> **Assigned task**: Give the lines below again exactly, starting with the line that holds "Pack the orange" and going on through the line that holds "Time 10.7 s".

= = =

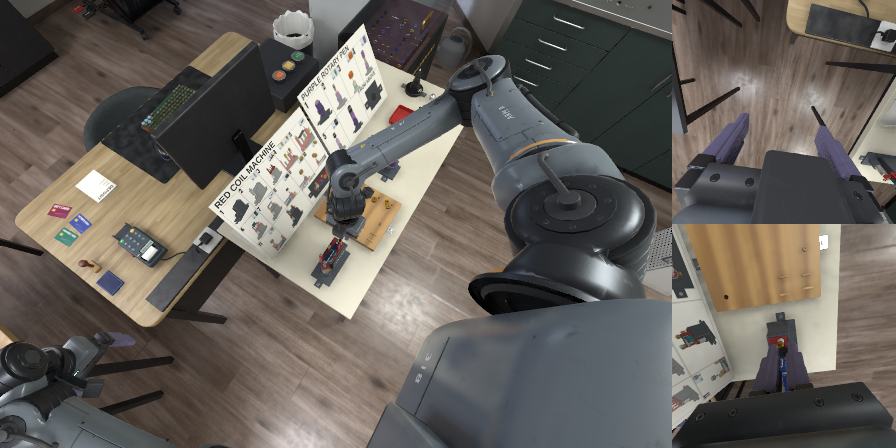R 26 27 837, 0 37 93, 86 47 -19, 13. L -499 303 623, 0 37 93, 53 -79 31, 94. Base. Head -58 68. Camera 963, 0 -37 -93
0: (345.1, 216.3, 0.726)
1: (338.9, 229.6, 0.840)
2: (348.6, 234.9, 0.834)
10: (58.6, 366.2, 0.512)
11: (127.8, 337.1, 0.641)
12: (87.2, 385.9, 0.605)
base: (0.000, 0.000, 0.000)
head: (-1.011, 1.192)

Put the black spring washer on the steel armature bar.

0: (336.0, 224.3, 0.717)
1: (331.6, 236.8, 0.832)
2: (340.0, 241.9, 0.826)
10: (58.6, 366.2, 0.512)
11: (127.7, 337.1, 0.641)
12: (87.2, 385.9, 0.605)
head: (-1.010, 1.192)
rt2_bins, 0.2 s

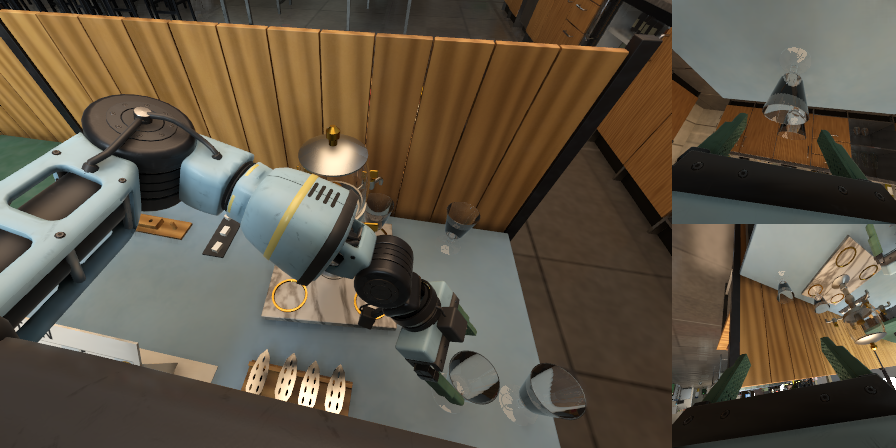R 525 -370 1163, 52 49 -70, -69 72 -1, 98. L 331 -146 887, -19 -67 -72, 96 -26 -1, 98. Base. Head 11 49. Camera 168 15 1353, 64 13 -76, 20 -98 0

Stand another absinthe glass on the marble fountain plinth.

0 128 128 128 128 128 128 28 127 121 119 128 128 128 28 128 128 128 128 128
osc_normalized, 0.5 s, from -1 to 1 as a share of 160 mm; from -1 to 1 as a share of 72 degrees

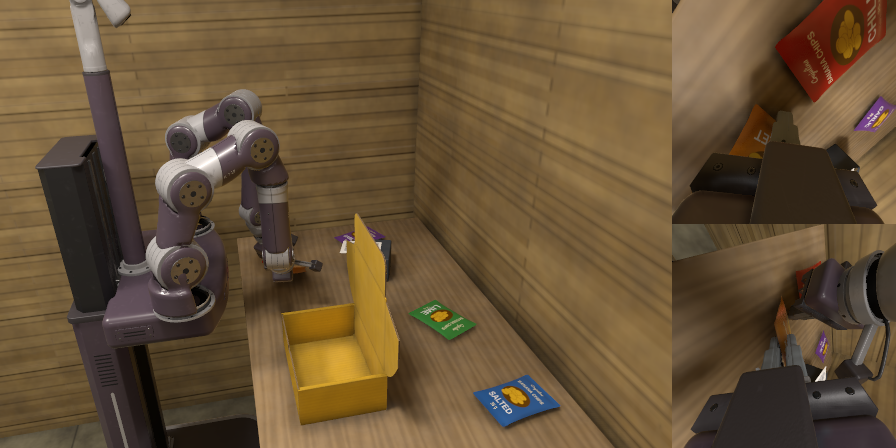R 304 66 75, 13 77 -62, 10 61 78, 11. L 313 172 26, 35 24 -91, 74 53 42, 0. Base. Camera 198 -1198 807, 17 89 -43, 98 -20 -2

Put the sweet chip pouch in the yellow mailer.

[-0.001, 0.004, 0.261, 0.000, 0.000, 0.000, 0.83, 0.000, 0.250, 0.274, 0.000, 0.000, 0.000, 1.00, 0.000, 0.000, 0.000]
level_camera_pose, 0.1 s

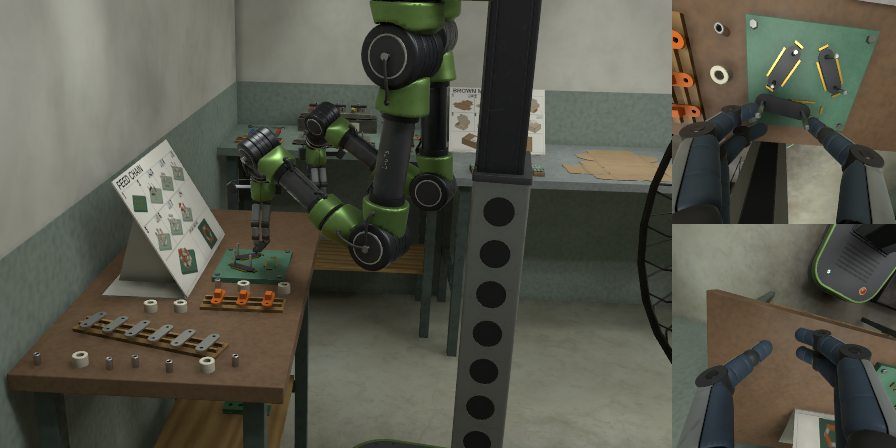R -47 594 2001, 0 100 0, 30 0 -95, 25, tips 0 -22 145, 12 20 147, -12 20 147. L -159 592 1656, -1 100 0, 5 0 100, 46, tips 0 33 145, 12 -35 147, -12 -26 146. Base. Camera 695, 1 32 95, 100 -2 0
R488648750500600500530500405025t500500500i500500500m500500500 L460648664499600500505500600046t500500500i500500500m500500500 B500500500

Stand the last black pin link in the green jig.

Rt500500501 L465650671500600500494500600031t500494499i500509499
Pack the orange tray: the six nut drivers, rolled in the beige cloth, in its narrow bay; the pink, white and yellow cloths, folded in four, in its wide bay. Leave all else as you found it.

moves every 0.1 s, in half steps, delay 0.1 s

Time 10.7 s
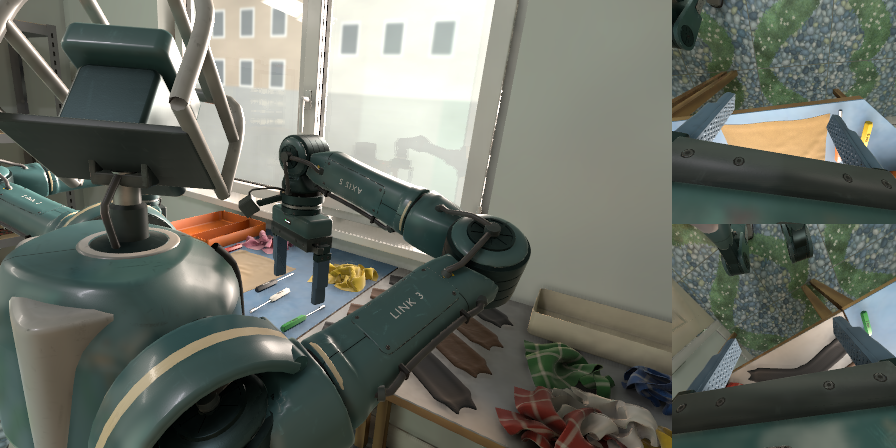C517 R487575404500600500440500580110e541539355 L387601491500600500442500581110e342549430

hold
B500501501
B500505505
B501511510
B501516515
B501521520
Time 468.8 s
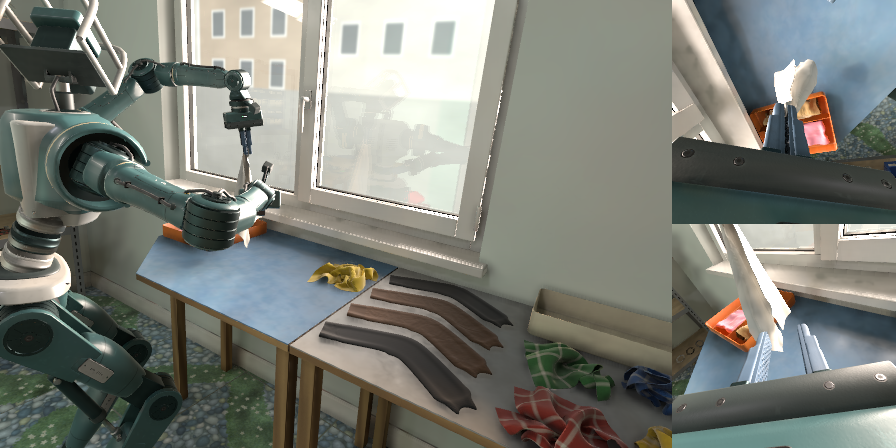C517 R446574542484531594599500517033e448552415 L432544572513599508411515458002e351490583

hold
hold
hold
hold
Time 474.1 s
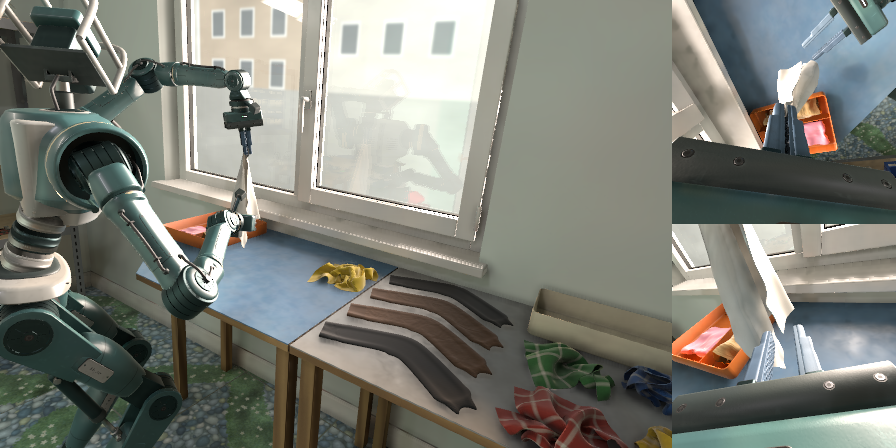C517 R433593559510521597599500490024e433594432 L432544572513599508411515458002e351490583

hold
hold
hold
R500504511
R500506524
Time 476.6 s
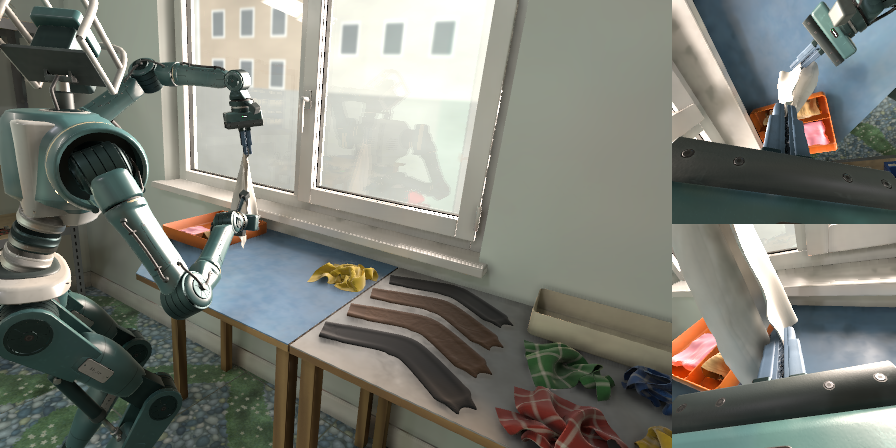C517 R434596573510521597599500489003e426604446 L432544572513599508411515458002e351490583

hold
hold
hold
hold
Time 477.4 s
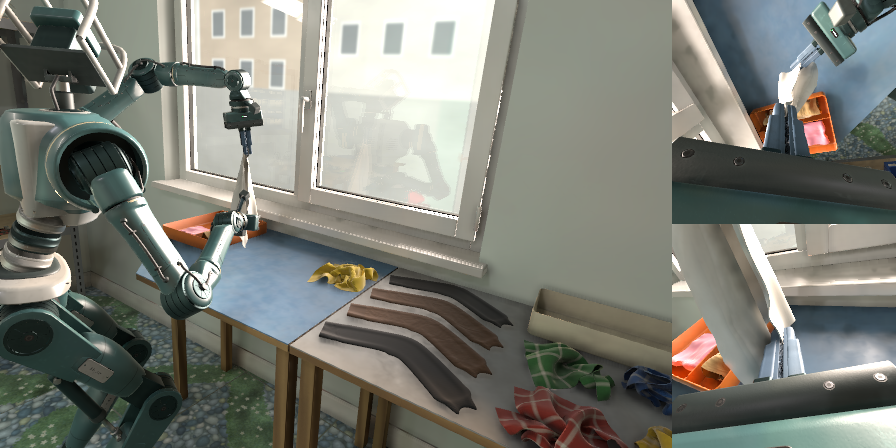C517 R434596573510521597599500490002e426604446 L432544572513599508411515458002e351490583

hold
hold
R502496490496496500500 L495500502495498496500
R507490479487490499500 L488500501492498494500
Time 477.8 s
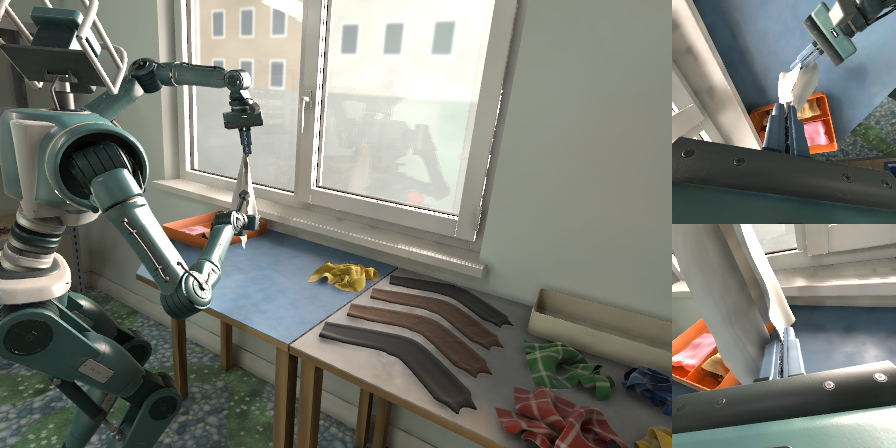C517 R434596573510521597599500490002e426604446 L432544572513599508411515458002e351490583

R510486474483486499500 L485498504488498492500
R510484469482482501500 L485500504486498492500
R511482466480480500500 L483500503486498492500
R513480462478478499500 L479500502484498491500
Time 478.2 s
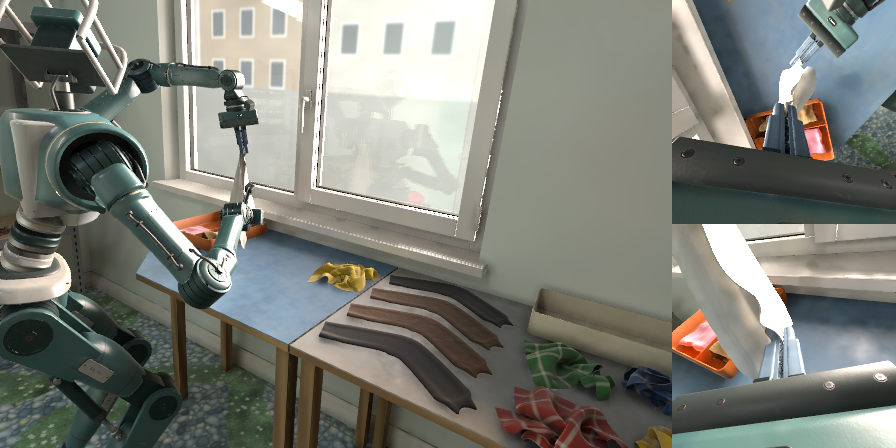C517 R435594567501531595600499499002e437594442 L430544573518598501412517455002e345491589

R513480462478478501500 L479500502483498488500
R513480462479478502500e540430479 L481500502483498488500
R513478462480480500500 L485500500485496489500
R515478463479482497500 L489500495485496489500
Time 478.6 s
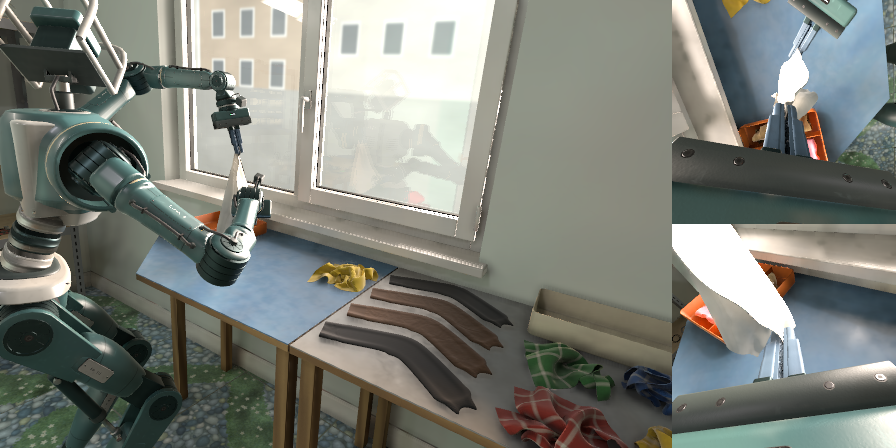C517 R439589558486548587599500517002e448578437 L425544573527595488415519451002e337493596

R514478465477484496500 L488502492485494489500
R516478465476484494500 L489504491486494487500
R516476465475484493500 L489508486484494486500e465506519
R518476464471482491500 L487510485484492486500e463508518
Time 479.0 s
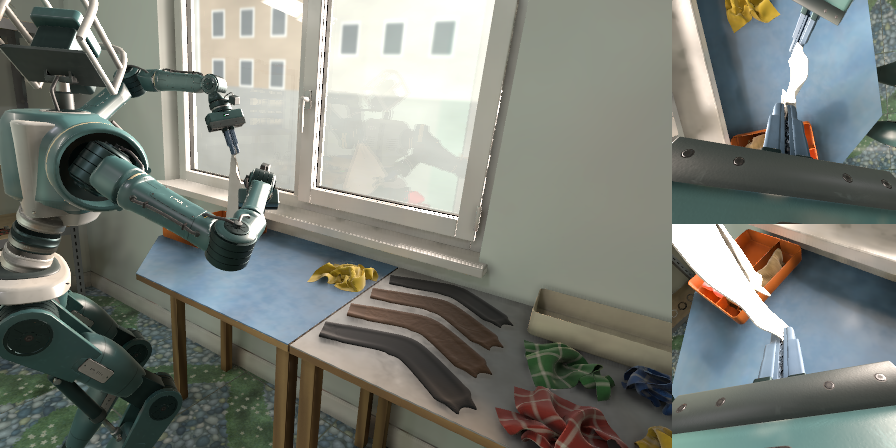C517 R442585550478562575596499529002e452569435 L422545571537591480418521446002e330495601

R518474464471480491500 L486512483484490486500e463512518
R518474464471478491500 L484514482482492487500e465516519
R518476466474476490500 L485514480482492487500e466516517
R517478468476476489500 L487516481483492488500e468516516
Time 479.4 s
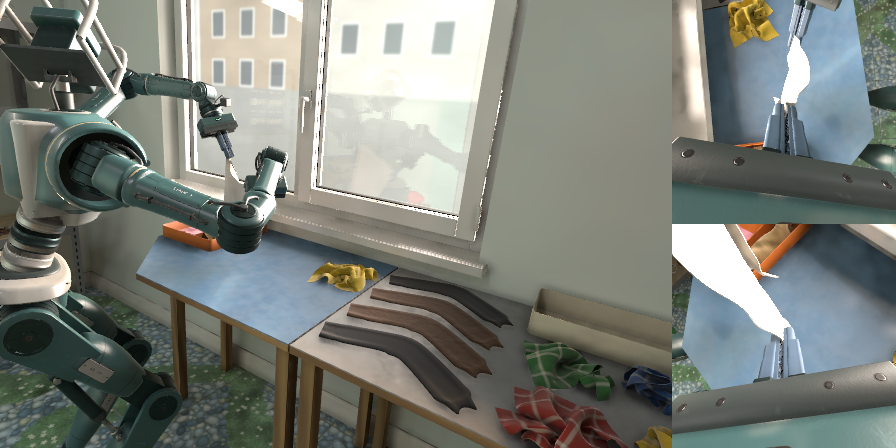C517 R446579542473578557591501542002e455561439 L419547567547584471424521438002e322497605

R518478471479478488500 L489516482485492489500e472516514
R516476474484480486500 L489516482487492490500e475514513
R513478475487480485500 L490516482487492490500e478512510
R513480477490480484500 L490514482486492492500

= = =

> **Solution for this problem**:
Pack the orange tray: the six nut drivers, rolled in the beige cloth, in its narrow bay; the pink, white and yellow cloths, folded in four, in its wide bay. Leave all else as you found it.

moves every 0.1 s, in half steps, delay 0.1 s

Time 10.7 s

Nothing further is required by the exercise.